Kemudian diperkenalkanlah Pi (diperankan Cherprang Areekul, kapten BNK48), gadis cerdas anggota tim Olimpiade sains yang  juga peer tutor bagi Min. “Min palsu” jatuh cinta pada Pi dan dari situlah ia memutuskan bertransformasi. Dia buang gaya rambut dan berpakaian emo, menciptakan Min yang lebih ceria, bersemangat, dan penuh warna. Pi pun terpikat pada Min yang baru, membuka jalan bagi Homestay berpindah sejenak menuju fase bernuansa ringan sebagai kisah cinta remaja menggemaskan yang berhasil memancing senyum. Kuatnya chemistry kedua pemeran utama juga berkontribusi memproduksi romantika bernyawa.
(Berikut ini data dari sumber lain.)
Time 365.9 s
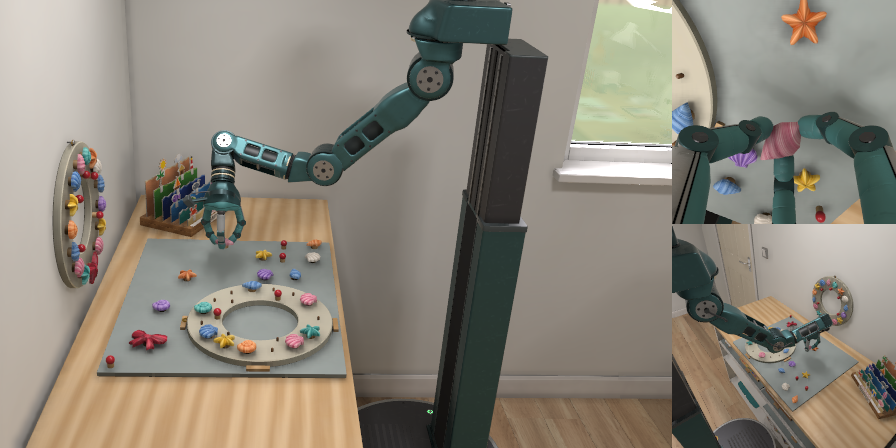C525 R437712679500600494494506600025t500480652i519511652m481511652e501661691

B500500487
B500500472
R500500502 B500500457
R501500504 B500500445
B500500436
Sampai Homestay kembali melempar penonton menuju keseriusan, yang kali ini lebih kelam dibanding sebelumnya, pula mengoyak perasaan. Serupa protagonisnya, pada titik ini kita dibawa menjalani kehidupan bak neraka milik Min, lalu pelan-pelan memahami, bahkan bisa jadi merasakan hal yang sama dengan remaja malang tersebut. Bukan mustahil pula anda dibuat berandai-andai, apakah bakal mengambil tindakan seperti Min apabila ditempatkan di kondisi yang sama.

Sayangnya di situlah puncak rasa Homestay, sebab konklusi yang menyusul kemudian, hadir terburu-buru juga dengan penuturan sedikit kacau. Alhasil dampak emosional yang semestinya dipunyai, bahkan jadi “gong” bagi momen penutup film semacam ini, tak dapat ditemukan. Pesannya bermakna, namun persepsinya soal isu bunuh diri terkesan dangkal bahkan cenderung kurang sensitif. Homestay mampu membuat penonton memahami pesan tentang “mensyukuri hidup” yang diusung, tapi tak sampai ikut merasakannya.

7 komentar :

Comment Page:
Gary Lucass mengatakan...

Bang rasyid ga nge bahas ato review sedikit buat season terakhir game of thrones krena hype nya tinggi bgt nyamain endgame sayang ga ditayangin di bioskop (ada niatan dari hbo tadinya padahal)

Anonim mengatakan...

Menurut bang rasyid lebih bagus ini apa bad genius yg sama2 produksi gdh?

Anonim mengatakan...

Ini kayaknya pernah jadi film anime juga deh, Colorful (2010) kalo gak salah

Rasyidharry mengatakan...

Bad Genius lebih rapi & lebih berhasil menyampaikan tujuannya

Rasyidharry mengatakan...

Yak betul

Rasyidharry mengatakan...

Nanti kalo season ini kelar baru nonton lagi

Mustar Silalahi, ST.,SE.,SH.,MM mengatakan...

Sebenarnya, penyebab bunuh diri Min itu apa?